Hadoop - is the elephant packing its trunk for a trip into the mainstream?

This is a guest blog by Zubin Dowlaty, head of innovation and development at Mu Sigma.


Hadoop, the open-source software platform for distributed big data computing, has been making waves over the recent past. The IPO of HortonWorks in December 2014 contributed to that, and the stock market ambitions of the other two main distributors of Hadoop, Cloudera and MapR, have also been fanning the flames. Getting these big data technology companies trading as public institutions will create greater confidence in the technology. The increased funding levels will signal that these technologies are now proven, boosting their uptake.

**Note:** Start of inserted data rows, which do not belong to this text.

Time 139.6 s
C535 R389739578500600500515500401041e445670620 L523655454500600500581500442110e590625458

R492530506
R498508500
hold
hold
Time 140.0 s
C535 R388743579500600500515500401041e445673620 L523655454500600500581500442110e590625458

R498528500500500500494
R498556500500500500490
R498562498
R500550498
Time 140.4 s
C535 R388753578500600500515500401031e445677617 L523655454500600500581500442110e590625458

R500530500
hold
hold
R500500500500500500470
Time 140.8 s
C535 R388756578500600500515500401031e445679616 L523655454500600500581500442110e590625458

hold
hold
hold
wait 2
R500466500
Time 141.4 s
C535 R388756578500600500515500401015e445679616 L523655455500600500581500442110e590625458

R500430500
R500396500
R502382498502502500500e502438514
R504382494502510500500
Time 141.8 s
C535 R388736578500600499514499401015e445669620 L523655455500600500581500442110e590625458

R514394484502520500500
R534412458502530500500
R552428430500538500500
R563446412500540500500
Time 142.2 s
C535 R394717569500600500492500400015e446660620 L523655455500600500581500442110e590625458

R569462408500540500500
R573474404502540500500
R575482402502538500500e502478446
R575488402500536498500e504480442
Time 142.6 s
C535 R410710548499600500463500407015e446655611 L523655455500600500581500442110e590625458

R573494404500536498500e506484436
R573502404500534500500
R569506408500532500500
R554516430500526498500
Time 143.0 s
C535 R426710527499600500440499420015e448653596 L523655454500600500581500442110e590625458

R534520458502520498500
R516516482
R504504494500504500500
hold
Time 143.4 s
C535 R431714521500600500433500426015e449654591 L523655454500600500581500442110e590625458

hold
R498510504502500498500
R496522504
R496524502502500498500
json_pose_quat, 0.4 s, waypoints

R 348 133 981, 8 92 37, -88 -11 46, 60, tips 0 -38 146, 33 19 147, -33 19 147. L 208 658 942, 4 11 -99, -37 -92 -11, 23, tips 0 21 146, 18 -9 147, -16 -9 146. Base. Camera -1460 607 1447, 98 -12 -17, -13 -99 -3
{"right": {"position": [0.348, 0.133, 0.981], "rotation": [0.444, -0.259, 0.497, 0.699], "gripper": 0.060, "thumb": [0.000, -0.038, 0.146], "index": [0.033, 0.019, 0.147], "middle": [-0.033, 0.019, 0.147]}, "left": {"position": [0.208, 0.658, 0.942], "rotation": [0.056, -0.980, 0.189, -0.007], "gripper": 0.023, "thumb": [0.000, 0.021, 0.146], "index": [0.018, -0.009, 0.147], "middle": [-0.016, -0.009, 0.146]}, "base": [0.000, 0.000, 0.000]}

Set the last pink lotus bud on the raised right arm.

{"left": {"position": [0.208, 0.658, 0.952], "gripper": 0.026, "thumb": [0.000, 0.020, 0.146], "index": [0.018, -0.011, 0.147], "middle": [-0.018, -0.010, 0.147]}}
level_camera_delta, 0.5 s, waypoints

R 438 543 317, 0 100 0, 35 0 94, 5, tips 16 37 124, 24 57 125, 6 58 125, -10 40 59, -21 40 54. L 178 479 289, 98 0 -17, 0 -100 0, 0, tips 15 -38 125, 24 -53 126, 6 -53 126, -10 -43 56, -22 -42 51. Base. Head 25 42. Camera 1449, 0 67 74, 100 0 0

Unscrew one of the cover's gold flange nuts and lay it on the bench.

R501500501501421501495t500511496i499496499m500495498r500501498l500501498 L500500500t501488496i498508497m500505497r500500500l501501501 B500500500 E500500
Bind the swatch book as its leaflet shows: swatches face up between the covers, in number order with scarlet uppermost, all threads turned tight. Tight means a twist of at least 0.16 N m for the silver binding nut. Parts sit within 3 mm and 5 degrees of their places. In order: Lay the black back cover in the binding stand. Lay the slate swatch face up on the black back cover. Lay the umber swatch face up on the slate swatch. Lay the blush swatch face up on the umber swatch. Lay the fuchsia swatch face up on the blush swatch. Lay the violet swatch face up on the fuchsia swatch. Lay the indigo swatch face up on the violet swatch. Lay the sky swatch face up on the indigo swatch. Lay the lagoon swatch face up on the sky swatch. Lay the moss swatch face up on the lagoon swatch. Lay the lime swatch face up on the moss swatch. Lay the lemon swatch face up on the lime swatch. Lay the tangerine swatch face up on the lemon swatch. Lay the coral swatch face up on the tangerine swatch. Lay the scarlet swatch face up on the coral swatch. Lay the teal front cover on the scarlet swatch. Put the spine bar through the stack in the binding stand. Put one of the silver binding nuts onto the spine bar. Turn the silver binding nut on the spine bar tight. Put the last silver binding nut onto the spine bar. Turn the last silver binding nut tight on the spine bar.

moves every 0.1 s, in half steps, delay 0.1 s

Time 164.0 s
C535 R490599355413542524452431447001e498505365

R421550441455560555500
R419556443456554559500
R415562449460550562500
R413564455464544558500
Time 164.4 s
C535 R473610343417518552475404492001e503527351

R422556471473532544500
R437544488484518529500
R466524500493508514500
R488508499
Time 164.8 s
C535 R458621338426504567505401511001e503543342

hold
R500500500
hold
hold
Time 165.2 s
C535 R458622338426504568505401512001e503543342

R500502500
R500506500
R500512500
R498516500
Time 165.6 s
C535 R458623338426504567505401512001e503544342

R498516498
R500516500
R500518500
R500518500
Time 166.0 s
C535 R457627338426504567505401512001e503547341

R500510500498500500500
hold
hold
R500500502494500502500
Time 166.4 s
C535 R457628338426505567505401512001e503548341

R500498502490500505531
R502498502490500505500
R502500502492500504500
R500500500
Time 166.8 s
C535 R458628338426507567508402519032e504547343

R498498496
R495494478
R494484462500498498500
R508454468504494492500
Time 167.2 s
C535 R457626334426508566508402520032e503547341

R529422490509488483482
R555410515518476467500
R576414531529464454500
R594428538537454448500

A Schumpeter creative wave of technology destruction is occurring in the analytics space right now, triggered by Hadoop. It is quite amazing to witness the speed with which this is occurring. Larger enterprises are now eyeing it up for their corporate infrastructure; the technology has been set en route to becoming more accessible to business users rather than just data scientists. However, to exploit this opportunity, enterprises need to be willing to adopt a different mindset.

En route to an enterprise-scale solution?

Over the last year, the industry has seen widespread deployment of Hadoop and associated technologies across many verticals. Furthermore, significant momentum has started building in the enterprise segment, with Fortune 500 companies taking Hadoop more seriously as a data-operating platform for an enterprise-scale and -grade applications. Companies of this size have the muscle to take the technology from the ‘early adopter’ to ‘early majority’ stage and beyond, creating a network effect: as more – and more significant – companies implement Hadoop, others follow.

From the Hadoop solution perspective, the technology stack using Hadoop 2.0 and YARN is the critical technology component that has enabled Hadoop to become more of a general OS or computing platform for an analytics group, and not just a niche computing tool.

Technologies such as Apache Spark, Impala, Solr, and STORM, plugged into the YARN component model, have accelerated adoption for running real-time queries and computation. Technologies like ParAccel, Hive on Tez, Spark SQL, Apache Drill from a range of vendors have been created to support data exploration and discovery applications. SQL on Hadoop is another area which has seen a lot of traction in terms of development.

SPARK stands out as it has given the data science community a programming framework for creating algorithms that run more quickly compared to other technologies. It has come a long way to be considered as the new open standard in Hadoop and with robust developer support it is expected to become the de-facto execution engine for batch processing. Batch MapReduce is slow for computation but great for handling big data. With SPARK, data scientists will have fast in-memory capabilities for running algorithms on Hadoop clusters.

Governance and security for Hadoop clusters is still evolving, but these areas have progressed and the main vendors have recognized them as weaknesses, so they can be expected to improve in the short to medium term.

Wringing a lot more ROI for business people

In 2015, apart from scaling their Hadoop initiatives, companies will also be looking for the return on their data and infrastructure investments.

From a technology perspective, YARN will continue to gain momentum as it can support additional execution and programming engines other than MapReduce. Given the flexibility it brings to the table, it will help build more big data applications for better consumption by business users rather than just data scientists.

Analytical applications leveraging concurrent analysis will push analysts to adopt real-time or near real-time computation over the traditional batch mode.

Adoption of scalable technologies in storage, computing and parallelization will increase as more and more machine-generated data becomes available for analysis. Current BI, hardware and analytics-led software architectures are not suitable for scale. They will need to be revisited and carefully thought through. The industry is looking out for standards in this area, and a unified platform that offers an end-to-end solution.

Toolset, skillset, mindset

When it comes to the adoption of advanced technologies such as Hadoop, an organization can acquire toolsets and skillset over a period of time but the largest challenge lies in changing the mindset of the enterprise community as it is deeply ingrained.

For example, large organizations are still struggling with the need to shift from central Enterprise Data Warehouse frameworks towards more distributed data management structures. Similarly, deep-seated trust in paid solutions needs to give way to greater adoption of open source models and technologies, which are now very mature.

It is important to move away from the current 1980s technology and application mindset, and truly scale up in order for enterprise end users to reap the full benefits of Big Data insights and make better decisions. A holistic approach bringing math, business and technology together within a ‘Man-Machine’ ecosystem would be the key to achieving it.

Think scale, think agility, think continuous organizational learning – that is what technologies like Hadoop can make possible.